Anyhow- luckily for me I signed up for some e-courses from Fairy Dust Teaching, one of which being a course on music in the classroom. It's geared toward early childhood- but after I watched the video on rhythm sticks last night, I saw my opportunity for adaptation for my second graders. Stopped by the music room this morning and asked a very surprised music teacher if I could borrow a set of rhythm sticks. I have now made a friend, I believe.
Not so lucky for me, it was a ninety degree day. But I persevered, and forced them and myself outside for half an hour of poetry workshop. We first practiced basic rhythm stick control, and then started practicing beating out the syllables to their attempted haikus from yesterday.
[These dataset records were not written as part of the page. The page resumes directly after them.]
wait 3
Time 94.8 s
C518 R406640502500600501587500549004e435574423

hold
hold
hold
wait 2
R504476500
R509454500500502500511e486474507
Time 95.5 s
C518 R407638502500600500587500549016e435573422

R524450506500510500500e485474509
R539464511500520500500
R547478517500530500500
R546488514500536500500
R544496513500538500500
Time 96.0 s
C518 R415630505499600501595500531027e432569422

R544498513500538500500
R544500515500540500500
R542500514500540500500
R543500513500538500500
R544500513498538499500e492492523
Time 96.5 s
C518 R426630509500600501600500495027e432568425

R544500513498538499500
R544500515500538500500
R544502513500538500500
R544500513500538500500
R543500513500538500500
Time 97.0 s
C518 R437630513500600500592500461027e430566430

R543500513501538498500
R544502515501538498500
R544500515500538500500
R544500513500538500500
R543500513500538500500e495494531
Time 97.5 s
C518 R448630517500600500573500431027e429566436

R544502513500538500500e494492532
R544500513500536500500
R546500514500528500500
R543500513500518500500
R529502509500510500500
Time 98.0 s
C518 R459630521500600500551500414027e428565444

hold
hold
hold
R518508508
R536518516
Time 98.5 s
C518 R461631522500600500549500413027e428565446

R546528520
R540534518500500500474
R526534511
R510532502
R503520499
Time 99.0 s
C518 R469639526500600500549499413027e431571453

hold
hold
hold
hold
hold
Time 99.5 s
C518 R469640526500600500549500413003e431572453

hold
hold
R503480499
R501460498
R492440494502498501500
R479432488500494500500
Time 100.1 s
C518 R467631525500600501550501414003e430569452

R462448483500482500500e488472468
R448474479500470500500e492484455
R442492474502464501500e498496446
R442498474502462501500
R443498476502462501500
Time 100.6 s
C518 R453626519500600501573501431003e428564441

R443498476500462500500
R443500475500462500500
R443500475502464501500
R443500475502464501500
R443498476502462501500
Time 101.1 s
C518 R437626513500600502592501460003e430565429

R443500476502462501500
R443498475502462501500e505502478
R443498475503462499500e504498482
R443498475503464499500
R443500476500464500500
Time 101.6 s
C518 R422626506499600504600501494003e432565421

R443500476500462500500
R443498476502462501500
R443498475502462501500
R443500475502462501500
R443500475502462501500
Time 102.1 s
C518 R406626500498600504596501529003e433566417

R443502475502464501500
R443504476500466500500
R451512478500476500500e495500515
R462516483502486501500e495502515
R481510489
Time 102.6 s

Did they not jump on any line that did not have the right number of taps? Pretty incredible. Here's some shots from our sweaty delve into the musical arts.
Our sticks are "sleeping".
First position at rest
ground tap
air tap
We practiced in the big circle all together for half the time, and then I told them they could spread out with a partner and work on writing a haiku of their own, now that they had a better idea of the syllable count structure. Things I noticed that changed from yesterday to today, was that a lot of them wrote down the 5, 7, 5 pattern on the side of their paper to remind them. I also saw lots of stick tapping, and fingers flying out to count syllables. They were starting to internalize. We also talked about how "interesting" words were always more than one tap. And they should try to fit in an interesting word whenever they could.
Tappity, tap, tap.
Proving it on the fingers.
He is tapping after he wrote to make sure it sounds right.
These two are having a very frank discussion on whether or not they have the right number of syllables in the second line.
That was my super teacher moment for the day. It all went down hill after that. But, take the joy in the small moments, eh? What did I learn from all this? My kids really liked using the sticks. How easy can that be for a brain break? Must add into curriculum for next year. Also, haiku are traditionally about nature- why don't I just teach this poetry form when I'm doing my animals and plants unit? They can use their non-fiction research information to create the poems. Connections, connections, connections. Would it work? Certainly, here's what one cherub wrote:
Flowers pollinate
Flowers need water all day
Flowers need sunlight
I was proud of him. He's usually extremely squirrely, and today he just went off by himself and tapped the sticks and wrote this. First one done. He HATES writing time. But he liked the kinesthetic application. Score!